Пересохло горло. Не утихал. Рахиль приютит моряка, выброшенного умирать от жажды на берег глухих. Ледокол «Илья» в тропических водах. Тот, кто его видел, глотнул виски с кусочком льда. Увалень, ему ли разгуливать на ураганных дорогах? Угостил тунцом. Есть счастливые люди, не скрою, но они тут не задерживаются, не живётся им долго на одном месте, что-то их точит, кто-то их зовёт. Атлантический вихрь завладел нами, явился, нежданый-негаданый, целовать ноготок Европы. Метеорологические сводки выражаются языком влюблённых. Раны они только бередят, струпья срывают. Этим языком запрещено пользоваться! Понятно вам? Говорящий лоскут надо отрезать и бросить за борт рыбёхам. Надо-то, надо, а ни головы, ни рук не поднять. Тяжело притворяться не утонувшим, братцы-крабы. Куда же вы разбежались, попрятались? Я не кусаюсь, я безобидный, как свернутый в бухту линь. У кого бы тут попросить напиться.
Судно из породы спасателей. Профиль у нас такой, видите ли. Вот мы и ждали в Риге — когда какой-нибудь гибнущий в бурных Балтийских водах несчастливец возопит к нам о помощи. Так назначили нам высшие чины в пароходстве. Что ж, им видней, а нам, в сущности, всё равно, где разгонять скуку, спуская заработанные за спасение денежки.

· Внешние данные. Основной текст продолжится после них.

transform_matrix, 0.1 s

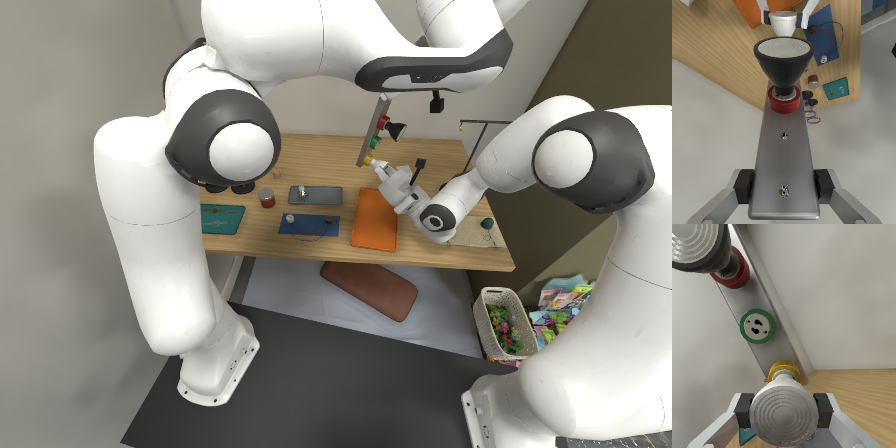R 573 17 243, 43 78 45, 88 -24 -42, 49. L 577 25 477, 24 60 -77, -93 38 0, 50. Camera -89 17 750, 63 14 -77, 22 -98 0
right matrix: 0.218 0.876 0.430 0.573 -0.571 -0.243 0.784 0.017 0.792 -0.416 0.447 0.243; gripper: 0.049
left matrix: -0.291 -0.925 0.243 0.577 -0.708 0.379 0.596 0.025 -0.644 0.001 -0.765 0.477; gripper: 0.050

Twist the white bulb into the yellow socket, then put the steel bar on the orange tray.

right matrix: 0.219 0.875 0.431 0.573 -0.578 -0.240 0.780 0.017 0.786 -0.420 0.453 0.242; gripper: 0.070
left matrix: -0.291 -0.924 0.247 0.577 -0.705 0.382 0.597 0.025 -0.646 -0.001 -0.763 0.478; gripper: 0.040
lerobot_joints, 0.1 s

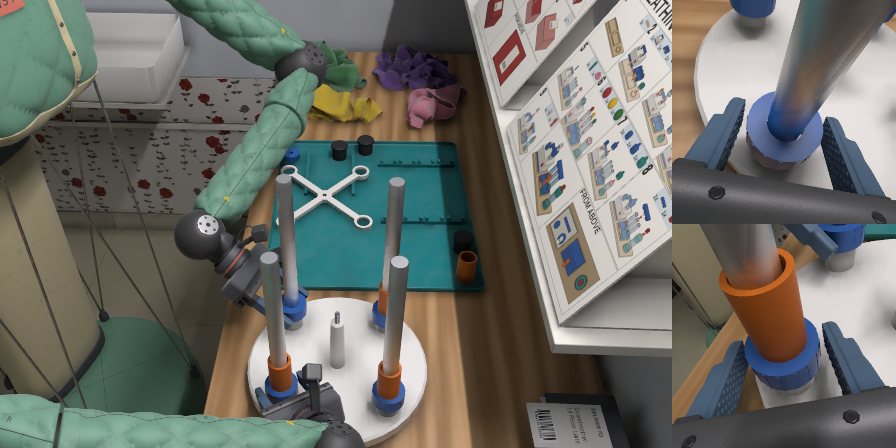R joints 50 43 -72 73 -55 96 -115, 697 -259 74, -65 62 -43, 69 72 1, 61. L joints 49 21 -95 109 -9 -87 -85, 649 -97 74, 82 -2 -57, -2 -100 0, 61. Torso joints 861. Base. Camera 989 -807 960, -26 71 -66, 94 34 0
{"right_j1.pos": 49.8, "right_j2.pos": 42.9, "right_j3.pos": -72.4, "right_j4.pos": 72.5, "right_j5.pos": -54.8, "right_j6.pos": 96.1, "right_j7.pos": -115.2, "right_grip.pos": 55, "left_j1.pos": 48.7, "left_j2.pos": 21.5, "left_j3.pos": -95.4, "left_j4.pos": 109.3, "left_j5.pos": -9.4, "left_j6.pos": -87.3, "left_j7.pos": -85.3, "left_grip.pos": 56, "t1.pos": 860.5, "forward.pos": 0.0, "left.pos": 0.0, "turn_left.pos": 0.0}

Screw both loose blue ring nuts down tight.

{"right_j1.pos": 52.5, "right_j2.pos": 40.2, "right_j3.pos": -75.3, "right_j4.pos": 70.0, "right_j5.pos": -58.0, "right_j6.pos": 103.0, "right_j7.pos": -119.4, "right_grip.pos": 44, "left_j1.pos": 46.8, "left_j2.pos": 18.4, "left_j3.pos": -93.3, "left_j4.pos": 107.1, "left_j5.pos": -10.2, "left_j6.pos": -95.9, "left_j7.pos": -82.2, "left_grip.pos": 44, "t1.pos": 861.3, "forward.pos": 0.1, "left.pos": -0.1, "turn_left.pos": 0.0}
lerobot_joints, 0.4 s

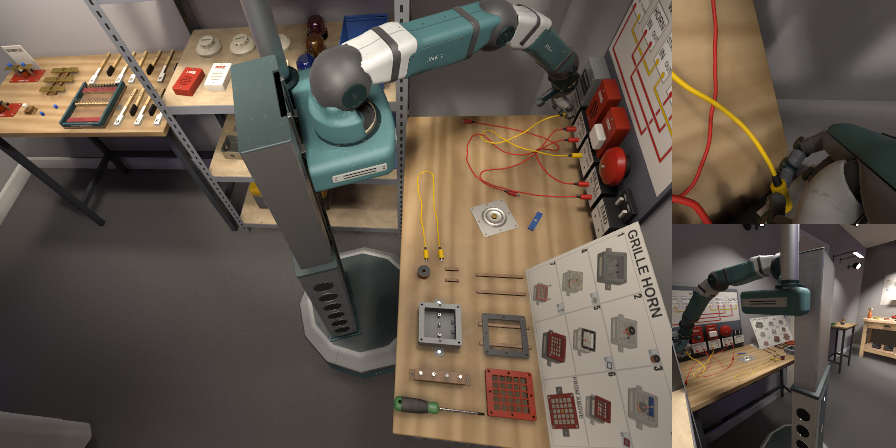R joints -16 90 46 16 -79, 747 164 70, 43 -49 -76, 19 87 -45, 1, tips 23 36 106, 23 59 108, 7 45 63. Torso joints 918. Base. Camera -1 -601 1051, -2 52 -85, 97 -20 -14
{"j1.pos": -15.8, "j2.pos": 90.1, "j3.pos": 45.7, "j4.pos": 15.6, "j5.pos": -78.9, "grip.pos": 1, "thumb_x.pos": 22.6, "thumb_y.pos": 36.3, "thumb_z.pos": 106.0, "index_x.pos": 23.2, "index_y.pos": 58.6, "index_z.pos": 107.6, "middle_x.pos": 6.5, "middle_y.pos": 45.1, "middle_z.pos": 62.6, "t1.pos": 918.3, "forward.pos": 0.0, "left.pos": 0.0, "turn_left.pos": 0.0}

Пока, от нечего делать, занялись покраской, чтобы команда совсем не разболталась и не отбилась от рук. А мне занятий на борту не было, никто меня не тиранил, сам себе хозяин. Такая должность. И я жил у Рахили, как в родном доме, как получивший отпуск, как сон наяву, как клочок водоросли, вышвырнутый штормом, как прописался, такой-сякой, проспиртованная воронка. Ей пара. И просыпался, и видел её берлогу; пыльные мрачные шторы с кистями скрывали окно, оставляя лишь щёлку; там шаркала бледная сырая улица, взвывал автомобиль. Я шёл на пристань. Брызги.

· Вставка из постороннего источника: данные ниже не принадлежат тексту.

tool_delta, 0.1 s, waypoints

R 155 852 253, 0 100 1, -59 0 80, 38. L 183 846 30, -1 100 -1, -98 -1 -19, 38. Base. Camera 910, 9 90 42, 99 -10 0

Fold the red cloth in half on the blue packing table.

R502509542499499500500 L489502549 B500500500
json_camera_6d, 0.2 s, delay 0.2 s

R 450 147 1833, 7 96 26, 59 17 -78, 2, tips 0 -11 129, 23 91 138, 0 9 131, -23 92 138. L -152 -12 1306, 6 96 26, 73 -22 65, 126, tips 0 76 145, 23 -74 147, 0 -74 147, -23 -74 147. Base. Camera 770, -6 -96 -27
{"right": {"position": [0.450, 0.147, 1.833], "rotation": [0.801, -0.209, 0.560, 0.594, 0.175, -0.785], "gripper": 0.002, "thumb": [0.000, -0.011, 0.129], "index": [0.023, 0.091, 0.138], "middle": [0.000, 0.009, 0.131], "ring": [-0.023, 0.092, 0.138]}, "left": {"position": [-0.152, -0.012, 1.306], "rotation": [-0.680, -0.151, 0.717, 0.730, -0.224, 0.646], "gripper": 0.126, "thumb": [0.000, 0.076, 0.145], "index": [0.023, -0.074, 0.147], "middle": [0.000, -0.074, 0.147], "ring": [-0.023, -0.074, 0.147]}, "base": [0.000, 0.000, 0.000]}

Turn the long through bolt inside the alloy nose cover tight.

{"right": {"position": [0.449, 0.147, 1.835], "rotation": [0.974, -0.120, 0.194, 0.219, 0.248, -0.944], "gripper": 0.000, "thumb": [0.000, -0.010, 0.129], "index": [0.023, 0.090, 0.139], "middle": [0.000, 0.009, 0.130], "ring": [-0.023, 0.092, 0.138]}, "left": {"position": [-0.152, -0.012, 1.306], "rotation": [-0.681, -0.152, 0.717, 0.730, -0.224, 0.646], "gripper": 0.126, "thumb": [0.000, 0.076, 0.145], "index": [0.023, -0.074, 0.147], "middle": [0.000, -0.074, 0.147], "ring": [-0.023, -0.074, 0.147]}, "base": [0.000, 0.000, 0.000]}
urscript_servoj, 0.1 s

Билось это водное тело, титаническое, бесформенное, тяжёлый плеск и рокот; трезубцы, сверкнув, замахивались на сушу, но ломались и тонули, не исполнив своих угроз, так и не нанеся удара, безвредные, а пенная упорная рука уже поднималась опять с новым неспособным поразить оружием. Тянуло туда, броситься вниз головой, сплестись с этим плеском, вспениться этой пеной на губах свирепого бессилья, бесполезной мощи. Как будто я не принадлежал самому себе, и меня вела чья-то воля, которой я не мог сопротивляться, невнятное нашёптыванье, кто-то ласково подталкивал в спину. Я замирал на кромке, пожимал плечами и отворачивался. Находил Кольванена, измазанного краской. Свидания на бульваре Падомью не отменялись ни разу. Мы вчетвером, раздобыв монет, перехватив у кого-нибудь до лучших времён, шли в облюбованный кабачок, где тепло, посетителей мало и можно спокойно посидеть, поболтать, потягивая лёгкий хмель из кружек или из рюмок. Потихоньку и натягивались — струны-тросы, на которых играл угар, волнение вина, маэстро-алкоголь (усы штопором, фрак с искоркой), мы — четыре пьяные струнки на гуслях вечера, единодушно предавались этой музыке. Ещё бы не предаваться! Так заманчиво звучало приглашение отчалить в весёлое плавание. Кольванен мой — умница, не терял рассудка от моря выпитого, хотя бы один его глаз всегда оставался трезвым, как секстан, и только благодаря этому мы частенько выходили сухими из воды, не промочив ни ниточки.